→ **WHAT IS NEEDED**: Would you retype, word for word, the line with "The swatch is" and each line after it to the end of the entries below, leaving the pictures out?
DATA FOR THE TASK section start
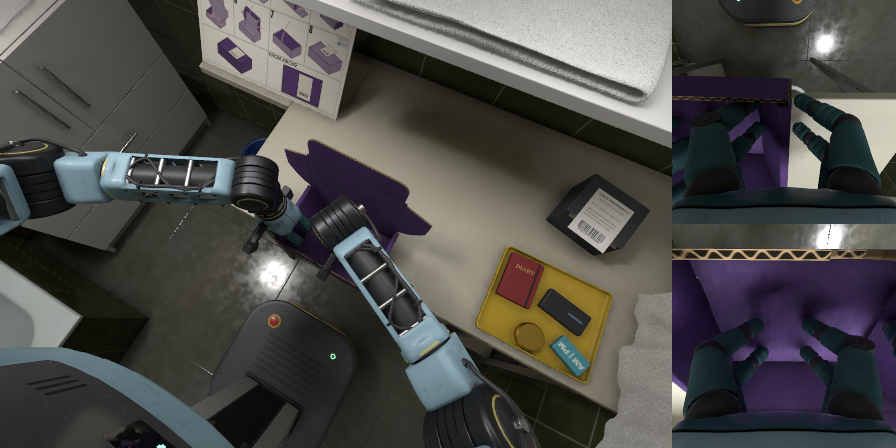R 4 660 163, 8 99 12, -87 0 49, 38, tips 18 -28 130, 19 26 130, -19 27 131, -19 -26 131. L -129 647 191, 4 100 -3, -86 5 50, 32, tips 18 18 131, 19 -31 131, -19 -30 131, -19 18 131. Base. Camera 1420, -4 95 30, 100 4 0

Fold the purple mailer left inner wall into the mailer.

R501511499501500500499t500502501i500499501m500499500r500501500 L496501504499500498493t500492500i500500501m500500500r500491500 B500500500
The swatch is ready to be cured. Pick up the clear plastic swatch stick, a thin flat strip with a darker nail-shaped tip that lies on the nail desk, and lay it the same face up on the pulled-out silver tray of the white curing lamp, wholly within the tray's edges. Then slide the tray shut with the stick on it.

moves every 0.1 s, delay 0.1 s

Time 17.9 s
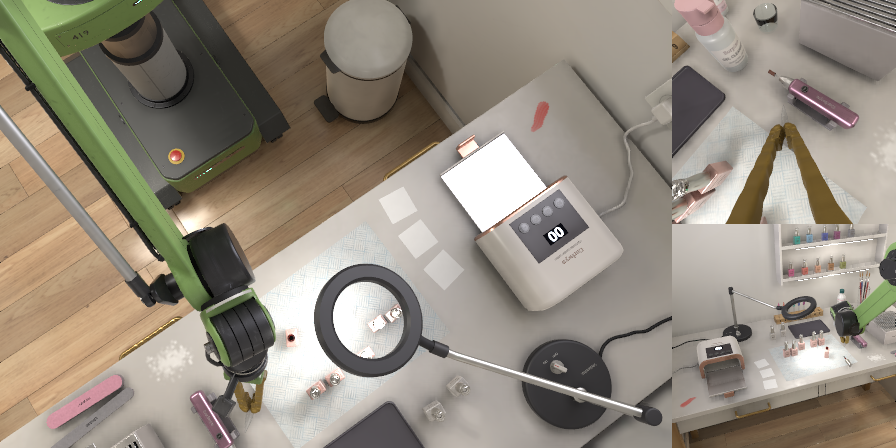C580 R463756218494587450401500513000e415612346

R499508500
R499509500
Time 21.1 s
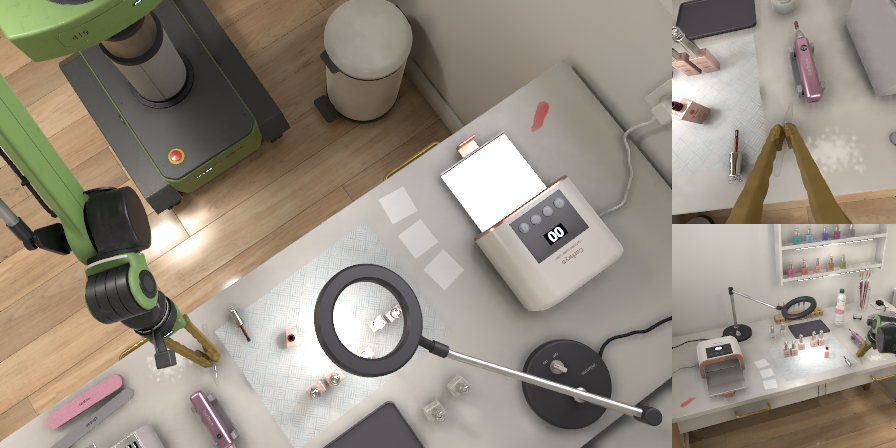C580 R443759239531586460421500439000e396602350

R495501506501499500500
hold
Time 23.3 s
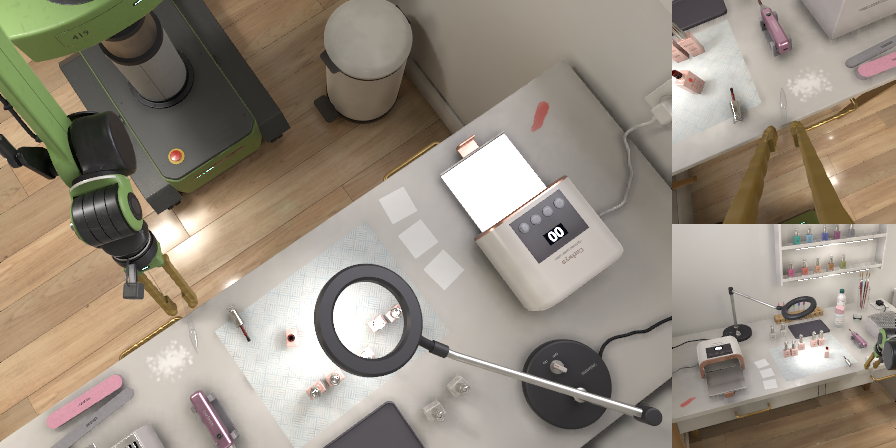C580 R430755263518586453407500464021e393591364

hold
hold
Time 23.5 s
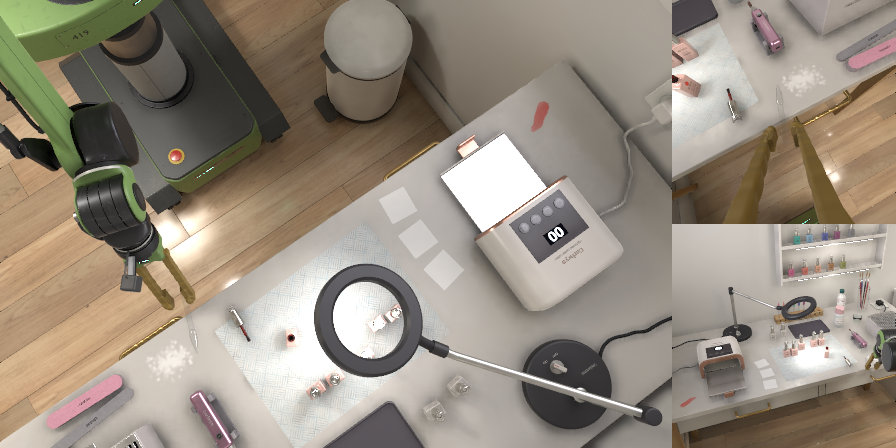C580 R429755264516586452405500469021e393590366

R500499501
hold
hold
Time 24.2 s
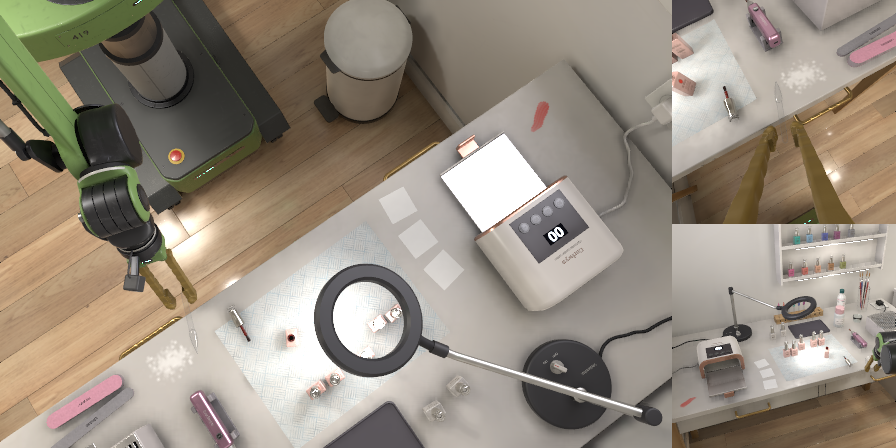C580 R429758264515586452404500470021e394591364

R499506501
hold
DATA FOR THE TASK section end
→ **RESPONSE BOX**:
The swatch is ready to be cured. Pick up the clear plastic swatch stick, a thin flat strip with a darker nail-shaped tip that lies on the nail desk, and lay it the same face up on the pulled-out silver tray of the white curing lamp, wholly within the tray's edges. Then slide the tray shut with the stick on it.

moves every 0.1 s, delay 0.1 s

Time 17.9 s
C580 R463756218494587450401500513000e415612346

R499508500
R499509500
Time 21.1 s
C580 R443759239531586460421500439000e396602350

R495501506501499500500
hold
Time 23.3 s
C580 R430755263518586453407500464021e393591364

hold
hold
Time 23.5 s
C580 R429755264516586452405500469021e393590366

R500499501
hold
hold
Time 24.2 s
C580 R429758264515586452404500470021e394591364

R499506501
hold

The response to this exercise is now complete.